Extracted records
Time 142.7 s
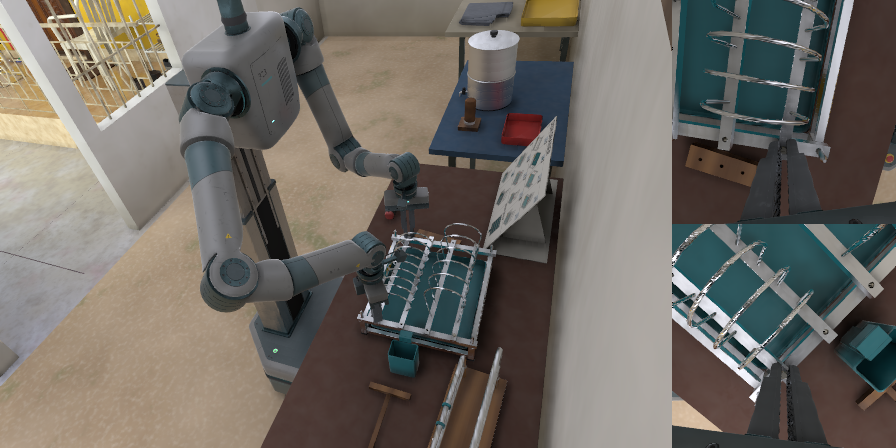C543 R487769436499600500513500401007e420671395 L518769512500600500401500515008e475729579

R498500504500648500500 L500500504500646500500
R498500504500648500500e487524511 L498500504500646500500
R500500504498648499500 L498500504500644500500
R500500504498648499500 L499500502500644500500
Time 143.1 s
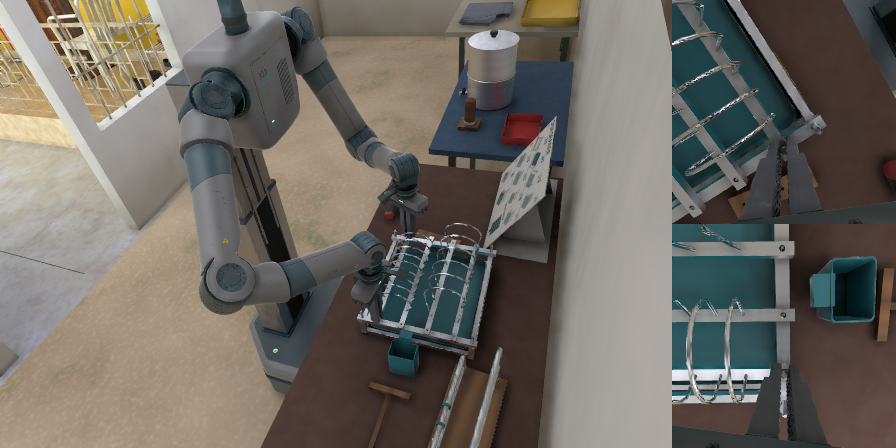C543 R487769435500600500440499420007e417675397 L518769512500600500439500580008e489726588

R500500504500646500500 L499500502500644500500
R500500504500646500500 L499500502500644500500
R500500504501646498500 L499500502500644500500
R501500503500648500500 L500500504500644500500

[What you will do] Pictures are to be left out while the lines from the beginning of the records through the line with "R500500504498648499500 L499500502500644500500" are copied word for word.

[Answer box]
Time 142.7 s
C543 R487769436499600500513500401007e420671395 L518769512500600500401500515008e475729579

R498500504500648500500 L500500504500646500500
R498500504500648500500e487524511 L498500504500646500500
R500500504498648499500 L498500504500644500500
R500500504498648499500 L499500502500644500500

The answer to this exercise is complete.